On Monday, 8 June 2015 at 04:16:14 UTC, Tofu Ninja wrote:
Their are plenty of examples where you would want a constructor to be inherited, exceptions being a good one. Currently if you have a base class with a constructor that you want all the sub classes to have as well, you simply have to just copy past them all over the place.
In most cases, you need to create a new constructor, because it's a different type with different data, even if some of the constructor parameters might be the same. Exceptions are a rare case where the constructors are frequently the same, because frequently with exceptions all you care about is the type itself, not additional data. But that's far from normal.
Certainly, if there's any kind of constructor inheritance, I think that it needs to be explicit, because otherwise, you'll accidentally end up with constructors that you don't even know you have.
But while it might be nice to avoid boilerplate in exception code, I question that it's worth much in the general case, because it's only useful when you don't have additional data that needs to be passed to the constructor of a derived class.
Regardless, we're talking about syntactic sugar here. Maybe it's worth adding. Maybe not.
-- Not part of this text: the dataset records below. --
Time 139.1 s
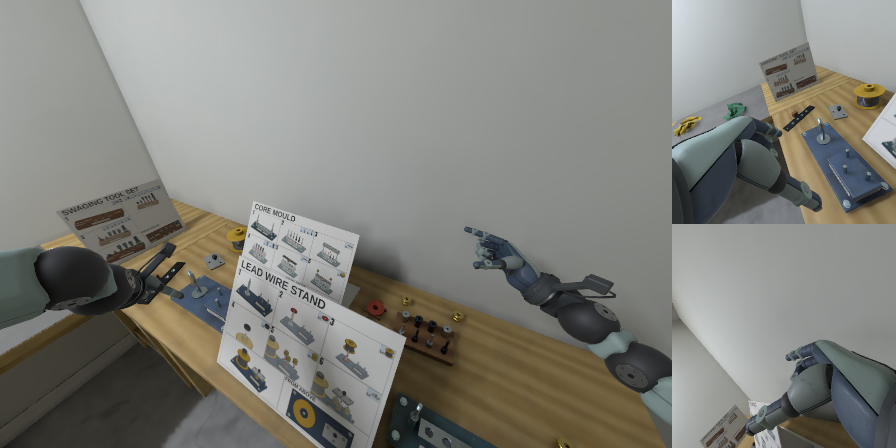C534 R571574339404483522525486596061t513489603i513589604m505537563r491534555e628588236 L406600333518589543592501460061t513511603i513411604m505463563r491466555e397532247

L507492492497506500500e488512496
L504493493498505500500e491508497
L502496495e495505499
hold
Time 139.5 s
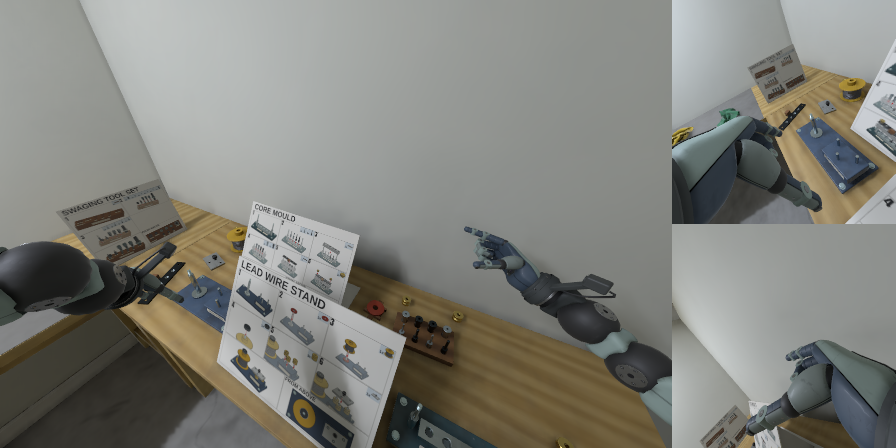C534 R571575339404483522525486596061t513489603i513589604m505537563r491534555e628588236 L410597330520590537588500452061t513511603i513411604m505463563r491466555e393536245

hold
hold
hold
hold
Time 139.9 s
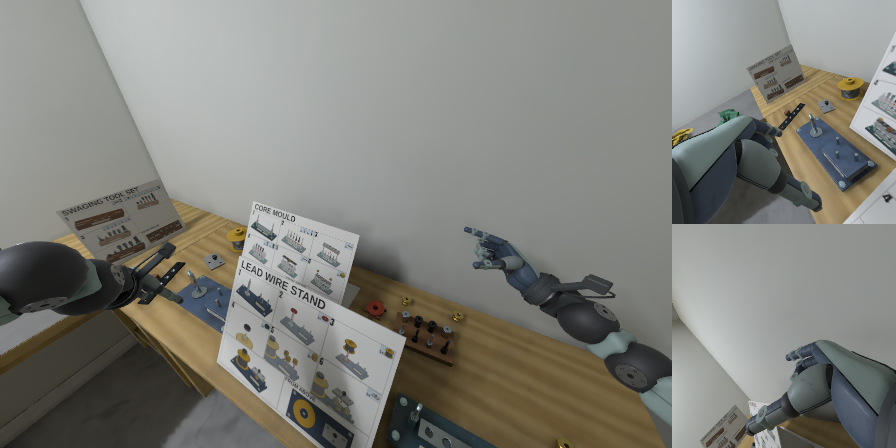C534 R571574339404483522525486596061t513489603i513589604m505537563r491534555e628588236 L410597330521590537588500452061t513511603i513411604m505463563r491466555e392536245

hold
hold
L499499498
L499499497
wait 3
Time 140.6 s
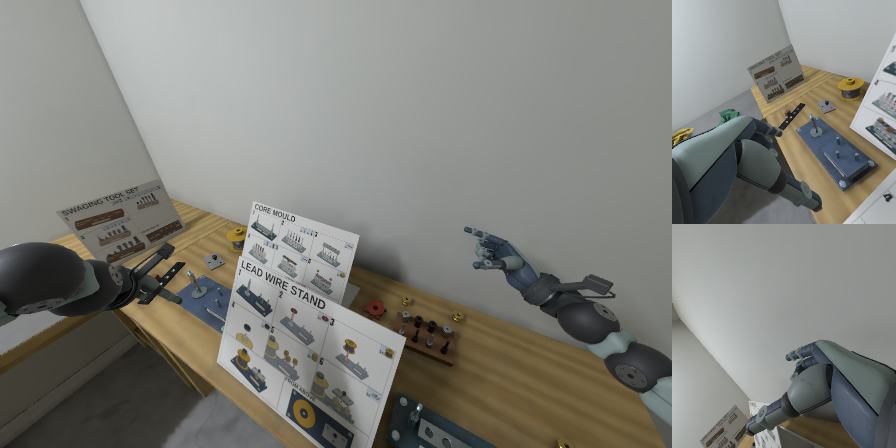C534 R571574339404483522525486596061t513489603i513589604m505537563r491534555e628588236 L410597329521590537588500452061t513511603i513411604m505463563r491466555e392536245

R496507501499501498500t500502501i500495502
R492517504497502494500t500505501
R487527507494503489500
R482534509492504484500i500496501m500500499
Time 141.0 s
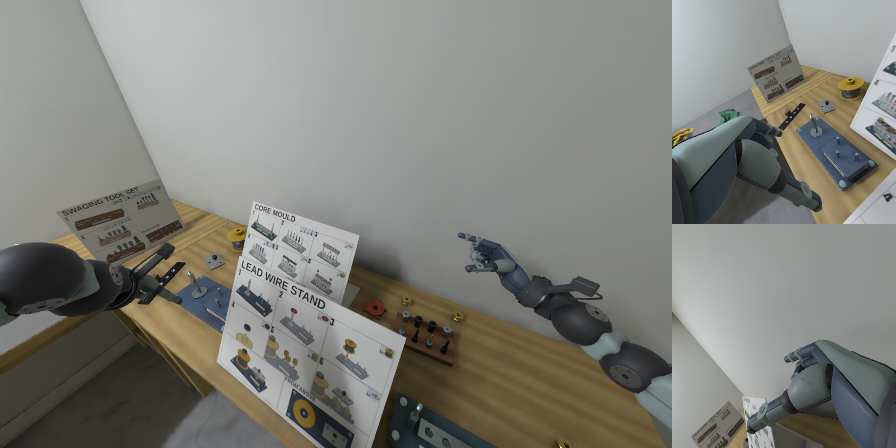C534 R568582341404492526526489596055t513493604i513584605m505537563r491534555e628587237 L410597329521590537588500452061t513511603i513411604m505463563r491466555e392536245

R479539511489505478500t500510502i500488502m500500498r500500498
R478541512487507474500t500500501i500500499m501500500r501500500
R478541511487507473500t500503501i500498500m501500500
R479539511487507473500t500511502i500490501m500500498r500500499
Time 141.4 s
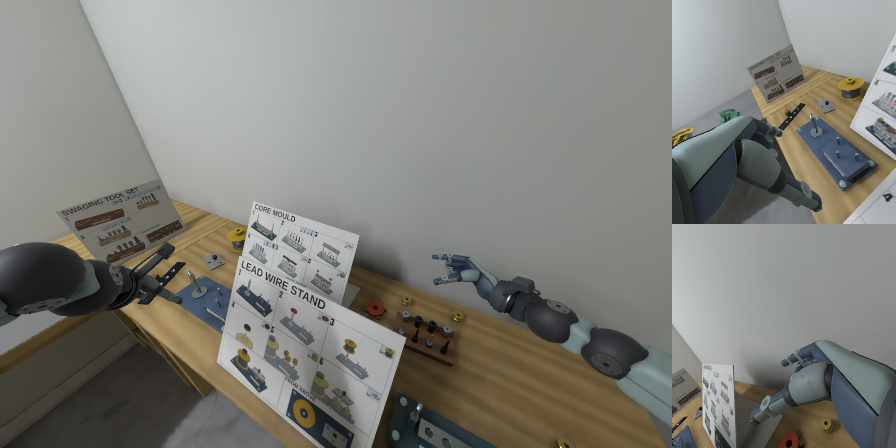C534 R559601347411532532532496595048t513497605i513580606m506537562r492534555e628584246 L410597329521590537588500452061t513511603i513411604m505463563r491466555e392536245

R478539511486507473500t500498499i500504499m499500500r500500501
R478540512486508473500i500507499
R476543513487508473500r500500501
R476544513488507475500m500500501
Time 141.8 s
But the primary reasons that we don't have it are because the languages before us didn't it (meaning that we're less likely to have thought of it), and because it's not actually needed, so we can get by fine without it.
But the type of "inheritance" that you're talking about with constructors is fundamentally different from the type of inheritance that you get with other functions, so I don't think that the fact that we have class inheritance makes it at all obvious that we would have constructor inheritance or even that we should have it.
Really, it's just a question of whether this particular bit of syntactic sugar is worth adding (which is debatable). It's not something fundamental about how class inheritance and polymorphism work.
I expect that if someone came up with a good DIP for this and implemented a PR for it that they'd stand a reasonable chance of getting it into the language, but it's not exactly something that folks have been screaming for.